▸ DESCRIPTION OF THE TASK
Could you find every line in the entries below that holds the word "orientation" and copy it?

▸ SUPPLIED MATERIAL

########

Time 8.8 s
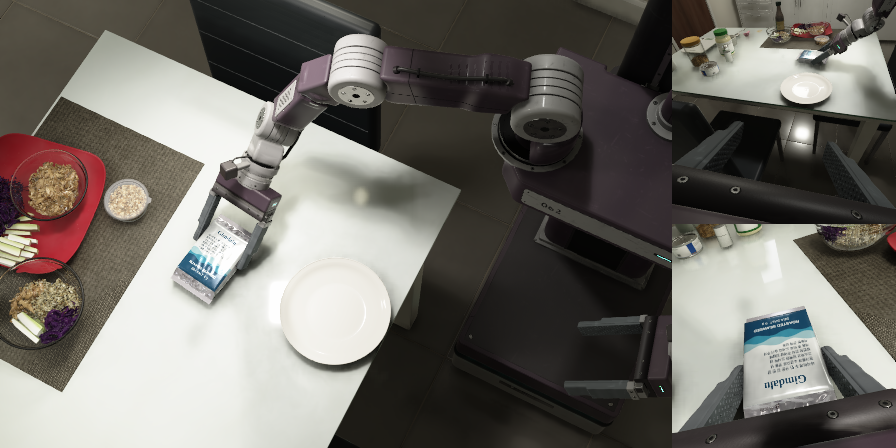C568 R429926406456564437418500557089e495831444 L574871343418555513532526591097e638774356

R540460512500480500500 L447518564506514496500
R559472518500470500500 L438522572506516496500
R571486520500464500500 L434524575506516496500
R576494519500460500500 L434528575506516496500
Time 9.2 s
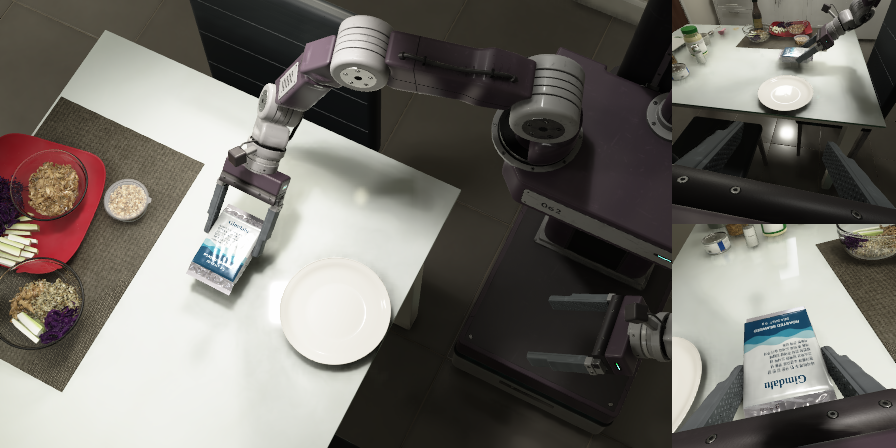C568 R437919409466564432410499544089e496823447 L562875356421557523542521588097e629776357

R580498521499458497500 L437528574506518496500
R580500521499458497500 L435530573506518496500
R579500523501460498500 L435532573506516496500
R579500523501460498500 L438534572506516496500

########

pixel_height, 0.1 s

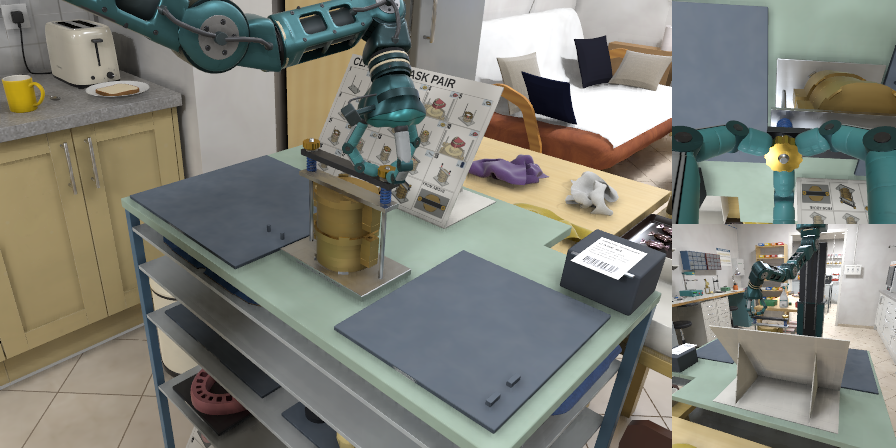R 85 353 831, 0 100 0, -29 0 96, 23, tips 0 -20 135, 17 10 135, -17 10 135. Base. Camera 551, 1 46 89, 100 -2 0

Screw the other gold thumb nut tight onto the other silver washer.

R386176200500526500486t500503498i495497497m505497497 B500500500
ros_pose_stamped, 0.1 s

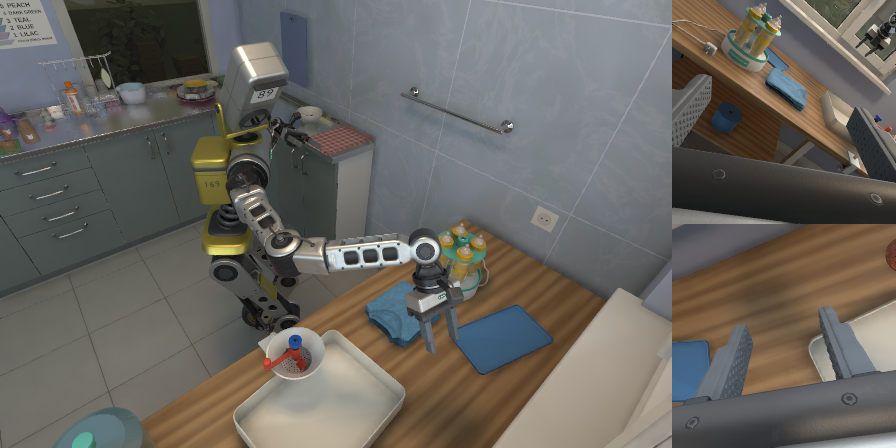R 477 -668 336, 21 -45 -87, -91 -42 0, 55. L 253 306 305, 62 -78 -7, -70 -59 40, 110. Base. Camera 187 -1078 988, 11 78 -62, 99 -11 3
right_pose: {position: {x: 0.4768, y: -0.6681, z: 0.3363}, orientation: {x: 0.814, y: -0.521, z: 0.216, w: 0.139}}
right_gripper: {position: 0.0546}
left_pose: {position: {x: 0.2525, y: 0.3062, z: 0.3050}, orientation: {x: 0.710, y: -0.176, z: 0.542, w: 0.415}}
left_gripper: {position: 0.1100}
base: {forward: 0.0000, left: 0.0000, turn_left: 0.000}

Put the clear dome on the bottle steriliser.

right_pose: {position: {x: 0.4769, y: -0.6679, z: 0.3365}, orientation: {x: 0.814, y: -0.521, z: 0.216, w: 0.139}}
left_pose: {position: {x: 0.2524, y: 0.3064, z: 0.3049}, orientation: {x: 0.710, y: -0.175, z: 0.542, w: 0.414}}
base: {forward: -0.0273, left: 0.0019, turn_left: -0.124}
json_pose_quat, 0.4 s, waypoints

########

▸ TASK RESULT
right_pose: {position: {x: 0.4768, y: -0.6681, z: 0.3363}, orientation: {x: 0.814, y: -0.521, z: 0.216, w: 0.139}}
left_pose: {position: {x: 0.2525, y: 0.3062, z: 0.3050}, orientation: {x: 0.710, y: -0.176, z: 0.542, w: 0.415}}
right_pose: {position: {x: 0.4769, y: -0.6679, z: 0.3365}, orientation: {x: 0.814, y: -0.521, z: 0.216, w: 0.139}}
left_pose: {position: {x: 0.2524, y: 0.3064, z: 0.3049}, orientation: {x: 0.710, y: -0.175, z: 0.542, w: 0.414}}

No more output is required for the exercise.